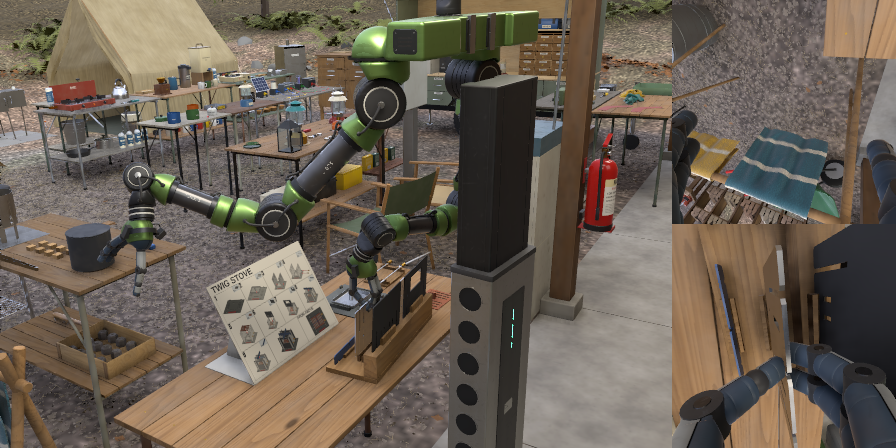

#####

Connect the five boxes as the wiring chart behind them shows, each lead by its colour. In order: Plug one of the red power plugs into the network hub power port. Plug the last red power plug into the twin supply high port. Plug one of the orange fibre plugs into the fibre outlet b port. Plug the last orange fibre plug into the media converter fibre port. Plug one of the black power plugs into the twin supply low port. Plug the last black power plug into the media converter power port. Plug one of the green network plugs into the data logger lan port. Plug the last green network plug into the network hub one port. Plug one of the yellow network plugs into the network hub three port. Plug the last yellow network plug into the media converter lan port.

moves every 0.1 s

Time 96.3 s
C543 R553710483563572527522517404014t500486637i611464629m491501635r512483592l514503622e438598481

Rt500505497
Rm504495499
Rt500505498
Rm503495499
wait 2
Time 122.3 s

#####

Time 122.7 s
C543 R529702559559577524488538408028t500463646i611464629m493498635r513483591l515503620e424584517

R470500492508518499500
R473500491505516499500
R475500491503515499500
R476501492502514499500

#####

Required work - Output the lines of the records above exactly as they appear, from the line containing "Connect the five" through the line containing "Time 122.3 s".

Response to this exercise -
Connect the five boxes as the wiring chart behind them shows, each lead by its colour. In order: Plug one of the red power plugs into the network hub power port. Plug the last red power plug into the twin supply high port. Plug one of the orange fibre plugs into the fibre outlet b port. Plug the last orange fibre plug into the media converter fibre port. Plug one of the black power plugs into the twin supply low port. Plug the last black power plug into the media converter power port. Plug one of the green network plugs into the data logger lan port. Plug the last green network plug into the network hub one port. Plug one of the yellow network plugs into the network hub three port. Plug the last yellow network plug into the media converter lan port.

moves every 0.1 s

Time 96.3 s
C543 R553710483563572527522517404014t500486637i611464629m491501635r512483592l514503622e438598481

Rt500505497
Rm504495499
Rt500505498
Rm503495499
wait 2
Time 122.3 s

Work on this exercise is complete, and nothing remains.